Jika garis lurus merah itu dibangun, kemiringannya akan terlalu curam.
Mobil biasa akan kehilangan traksi, truk berat sama sekali tidak akan mampu menanjak, dan saat menurun akan sangat berbahaya karena keausan dan kegagalan rem. Tikungan itu berfungsi untuk memperpanjang jarak dan membuat tanjakan menjadi bertahap serta aman.
2. Keselamatan jalan dan kelelahan
Jalan lurus yang sangat panjang dan monoton mendorong pengemudi untuk melaju terlalu kencang atau menyebabkan highway hypnosis (kantuk). Menambahkan tikungan landai dan perubahan arah membuat pengemudi tetap waspada dan membantu mengatur kecepatan kendaraan secara alami.

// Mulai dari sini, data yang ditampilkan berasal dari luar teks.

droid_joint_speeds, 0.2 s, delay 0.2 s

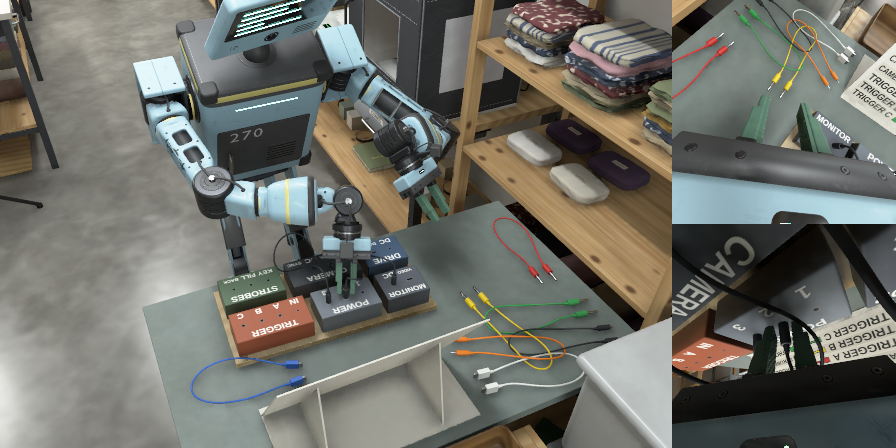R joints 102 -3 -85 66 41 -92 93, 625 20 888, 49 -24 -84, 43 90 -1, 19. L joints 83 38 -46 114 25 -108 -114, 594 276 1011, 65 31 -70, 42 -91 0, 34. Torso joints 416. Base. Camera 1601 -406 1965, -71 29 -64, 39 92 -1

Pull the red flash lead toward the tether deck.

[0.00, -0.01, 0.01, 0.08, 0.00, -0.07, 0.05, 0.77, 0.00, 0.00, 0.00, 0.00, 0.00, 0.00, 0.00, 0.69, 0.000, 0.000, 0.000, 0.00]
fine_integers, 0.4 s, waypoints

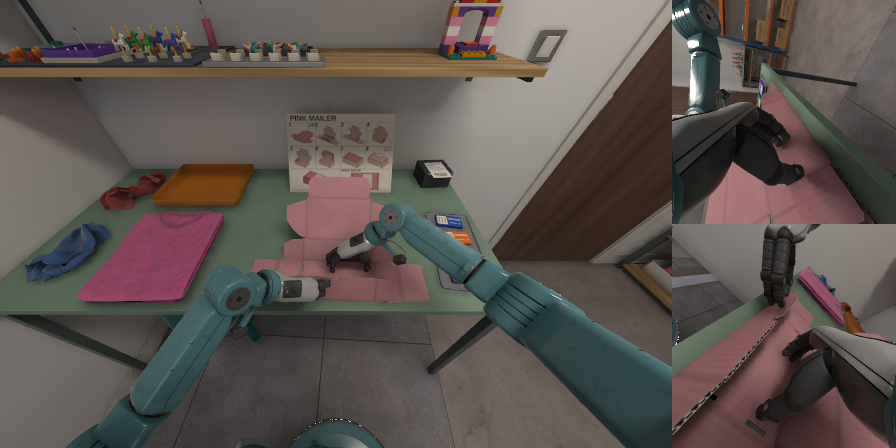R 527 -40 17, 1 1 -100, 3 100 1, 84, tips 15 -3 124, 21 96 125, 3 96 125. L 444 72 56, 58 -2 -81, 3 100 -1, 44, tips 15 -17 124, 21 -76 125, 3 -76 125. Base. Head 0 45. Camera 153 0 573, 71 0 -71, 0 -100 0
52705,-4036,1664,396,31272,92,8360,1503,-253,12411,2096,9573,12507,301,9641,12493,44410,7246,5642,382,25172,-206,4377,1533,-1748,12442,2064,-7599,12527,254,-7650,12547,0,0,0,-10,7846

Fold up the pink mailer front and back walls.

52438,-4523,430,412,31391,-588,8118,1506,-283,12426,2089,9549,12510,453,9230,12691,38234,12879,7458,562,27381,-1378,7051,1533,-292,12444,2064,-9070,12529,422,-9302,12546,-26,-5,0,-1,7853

3. Hambatan alami dan biaya
Meskipun dari atas mungkin terlihat hijau dan seragam, medan tersebut bisa saja memiliki formasi batuan keras, patahan geologis, atau aliran air tersembunyi di area tengah itu. Mengitari medan dengan mengikuti garis kontur gunung biasanya jauh lebih murah dan lebih ramah lingkungan daripada meledakkan batu atau membangun jembatan dan terowongan besar-besaran untuk mempertahankan garis lurus.